Disputa entre o sistema jurídico e São Januário
No momento, há um objetivo compartilhado fortalecendo essa relação histórica: a defesa da imagem da comunidade. Isso surgiu devido às palavras usadas pelo juiz do Juizado Especial do Torcedor e Grandes Eventos no processo judicial contra o Vasco, que investiga os eventos após o jogo entre Vasco e Goiás, em junho. As palavras do juiz no despacho causaram indignação nos moradores. Ele escreveu:
“Para contextualizar a total falta de condições de operação do local, desde a área externa até a interna, pode-se observar que todo o complexo é cercado pela comunidade da Barreira do Vasco, de onde é comum se ouvir disparos de armas de fogo provenientes do tráfico de drogas lá instalado, criando um clima de insegurança para chegar e sair do estádio”.
A Associação emitiu uma nota rebatendo as palavras do juiz, considerando que há uma “visão distorcida da realidade”. A interdição do estádio de São Januário, de acordo com o comunicado, está gerando prejuízos aos comerciantes locais, que dependem significativamente dos jogos para obter renda, devido ao grande fluxo de mais de 20 mil torcedores por partida.
“Do meu ponto de vista, são pessoas que não têm empatia ao avaliar uma situação, não conseguem enxergar que, por trás de uma favela com problemas de esgoto, falta de energia e estruturas adequadas de saúde e educação, há mães e pais lutando para que seus filhos tenham sucesso na vida”, afirma Vânia Silva. Ela desafia aqueles que duvidam a irem à favela e verificarem por si mesmos.
Ela se orgulha em dizer que dali saem professores, diretores de escola, policiais – inclusive muitos que moram na Barreira. “Quem duvida geralmente pergunta: como isso é possível? Eu respondo com simplicidade: eles nasceram e cresceram na favela e decidiram seguir a carreira militar quando adultos. O que há de errado nisso?”
Segundo ela, também surgiram juízes, promotores e outros profissionais ligados ao sistema jurídico da Barreira do Vasco. “Isso dói no meu coração, no coração dos moradores antigos, porque é triste ser rotulado injustamente. É muito duro dormir sabendo que moro em uma favela pacífica e acordar sabendo que minha favela foi rotulada como um lugar perigoso. Quem fez isso realmente não conhece a Barreira do Vasco”.
A presidente da Associação de Moradores aproveitou seu discurso na comemoração dos 125 anos do Clube para fazer um apelo não apenas pela Barreira do Vasco, mas por todas as favelas do Rio de Janeiro. Vaninha lembrou que a cidade cresceu entre favelas e morros e é preciso que os governantes olhem para essa população com mais cuidado, especialmente para os mais humildes.
“Não podemos imaginar que, a qualquer momento, as pessoas precisem se esconder em suas casas porque as favelas oferecem perigo para quem mora perto. É melhor pensar em coisas positivas, como as crianças pobres que estão brincando descalças hoje, que podem se tornar médicos ou profissionais de saúde e salvar vidas no futuro. Vamos refletir sobre isso?”
Em 2021, o Vasco destacou a relação com a Barreira do Vasco na entrada social de São Januário: “Barreira do Vasco: Casa do Verdadeiro Clube do Povo”.
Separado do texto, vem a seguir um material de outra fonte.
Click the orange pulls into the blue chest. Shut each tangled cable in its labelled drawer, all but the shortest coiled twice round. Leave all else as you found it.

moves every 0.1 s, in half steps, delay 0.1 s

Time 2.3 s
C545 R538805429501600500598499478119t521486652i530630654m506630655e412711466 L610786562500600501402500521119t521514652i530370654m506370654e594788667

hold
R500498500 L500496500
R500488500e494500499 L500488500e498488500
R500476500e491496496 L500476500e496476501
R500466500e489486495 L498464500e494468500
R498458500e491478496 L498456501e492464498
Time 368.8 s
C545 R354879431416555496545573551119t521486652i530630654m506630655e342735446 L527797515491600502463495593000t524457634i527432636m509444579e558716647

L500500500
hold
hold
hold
O responsável pela iniciativa, atual vice-presidente de Marketing, Francisco Kronemberger, comenta: “A comunidade e o clube são partes de um todo e, como tal, absolutamente interligados. A relação do Vasco com a Barreira é uma demonstração real do DNA inclusivo do Clube, presente em tudo, desde nossa casa até as ações e iniciativas que abraçamos além de nossos muros. A comunidade recebeu seu nome em homenagem ao clube, mas não é a Barreira que pertence ao Vasco. É o Vasco que pertence à Barreira”.